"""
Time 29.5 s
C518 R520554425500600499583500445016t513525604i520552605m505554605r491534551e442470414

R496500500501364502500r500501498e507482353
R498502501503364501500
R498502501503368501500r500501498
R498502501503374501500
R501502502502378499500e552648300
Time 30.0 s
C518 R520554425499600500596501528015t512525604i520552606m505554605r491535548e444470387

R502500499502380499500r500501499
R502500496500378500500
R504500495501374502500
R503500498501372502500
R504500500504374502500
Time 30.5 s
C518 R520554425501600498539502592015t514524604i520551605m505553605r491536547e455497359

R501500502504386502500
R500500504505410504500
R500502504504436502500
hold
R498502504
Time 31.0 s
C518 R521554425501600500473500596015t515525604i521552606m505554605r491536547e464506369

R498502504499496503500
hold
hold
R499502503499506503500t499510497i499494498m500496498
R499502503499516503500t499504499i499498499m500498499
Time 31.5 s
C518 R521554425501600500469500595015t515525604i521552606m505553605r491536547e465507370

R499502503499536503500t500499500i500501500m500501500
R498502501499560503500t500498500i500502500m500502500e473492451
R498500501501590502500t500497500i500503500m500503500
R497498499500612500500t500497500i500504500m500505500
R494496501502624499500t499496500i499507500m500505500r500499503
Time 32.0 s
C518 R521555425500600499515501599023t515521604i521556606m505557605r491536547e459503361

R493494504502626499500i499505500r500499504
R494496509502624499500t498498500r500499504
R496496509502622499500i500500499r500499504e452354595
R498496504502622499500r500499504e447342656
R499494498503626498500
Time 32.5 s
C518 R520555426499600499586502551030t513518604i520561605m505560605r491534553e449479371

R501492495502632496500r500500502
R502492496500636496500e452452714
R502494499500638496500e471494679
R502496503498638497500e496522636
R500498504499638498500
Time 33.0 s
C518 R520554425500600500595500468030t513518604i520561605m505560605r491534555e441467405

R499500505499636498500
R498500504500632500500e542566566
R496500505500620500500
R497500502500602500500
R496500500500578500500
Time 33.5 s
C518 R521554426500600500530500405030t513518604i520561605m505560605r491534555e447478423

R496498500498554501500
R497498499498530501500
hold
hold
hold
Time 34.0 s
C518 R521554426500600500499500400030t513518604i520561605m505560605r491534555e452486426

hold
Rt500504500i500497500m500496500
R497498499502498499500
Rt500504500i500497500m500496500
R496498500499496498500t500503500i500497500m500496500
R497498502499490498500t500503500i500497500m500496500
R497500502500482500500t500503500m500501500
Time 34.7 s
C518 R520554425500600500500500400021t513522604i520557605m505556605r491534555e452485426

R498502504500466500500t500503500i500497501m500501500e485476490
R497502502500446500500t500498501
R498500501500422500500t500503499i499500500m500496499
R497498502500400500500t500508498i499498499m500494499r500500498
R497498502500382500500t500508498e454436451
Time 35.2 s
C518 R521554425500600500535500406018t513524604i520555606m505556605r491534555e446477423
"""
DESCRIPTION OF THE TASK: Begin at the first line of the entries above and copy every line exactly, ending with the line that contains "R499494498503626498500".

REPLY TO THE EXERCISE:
Time 29.5 s
C518 R520554425500600499583500445016t513525604i520552605m505554605r491534551e442470414

R496500500501364502500r500501498e507482353
R498502501503364501500
R498502501503368501500r500501498
R498502501503374501500
R501502502502378499500e552648300
Time 30.0 s
C518 R520554425499600500596501528015t512525604i520552606m505554605r491535548e444470387

R502500499502380499500r500501499
R502500496500378500500
R504500495501374502500
R503500498501372502500
R504500500504374502500
Time 30.5 s
C518 R520554425501600498539502592015t514524604i520551605m505553605r491536547e455497359

R501500502504386502500
R500500504505410504500
R500502504504436502500
hold
R498502504
Time 31.0 s
C518 R521554425501600500473500596015t515525604i521552606m505554605r491536547e464506369

R498502504499496503500
hold
hold
R499502503499506503500t499510497i499494498m500496498
R499502503499516503500t499504499i499498499m500498499
Time 31.5 s
C518 R521554425501600500469500595015t515525604i521552606m505553605r491536547e465507370

R499502503499536503500t500499500i500501500m500501500
R498502501499560503500t500498500i500502500m500502500e473492451
R498500501501590502500t500497500i500503500m500503500
R497498499500612500500t500497500i500504500m500505500
R494496501502624499500t499496500i499507500m500505500r500499503
Time 32.0 s
C518 R521555425500600499515501599023t515521604i521556606m505557605r491536547e459503361

R493494504502626499500i499505500r500499504
R494496509502624499500t498498500r500499504
R496496509502622499500i500500499r500499504e452354595
R498496504502622499500r500499504e447342656
R499494498503626498500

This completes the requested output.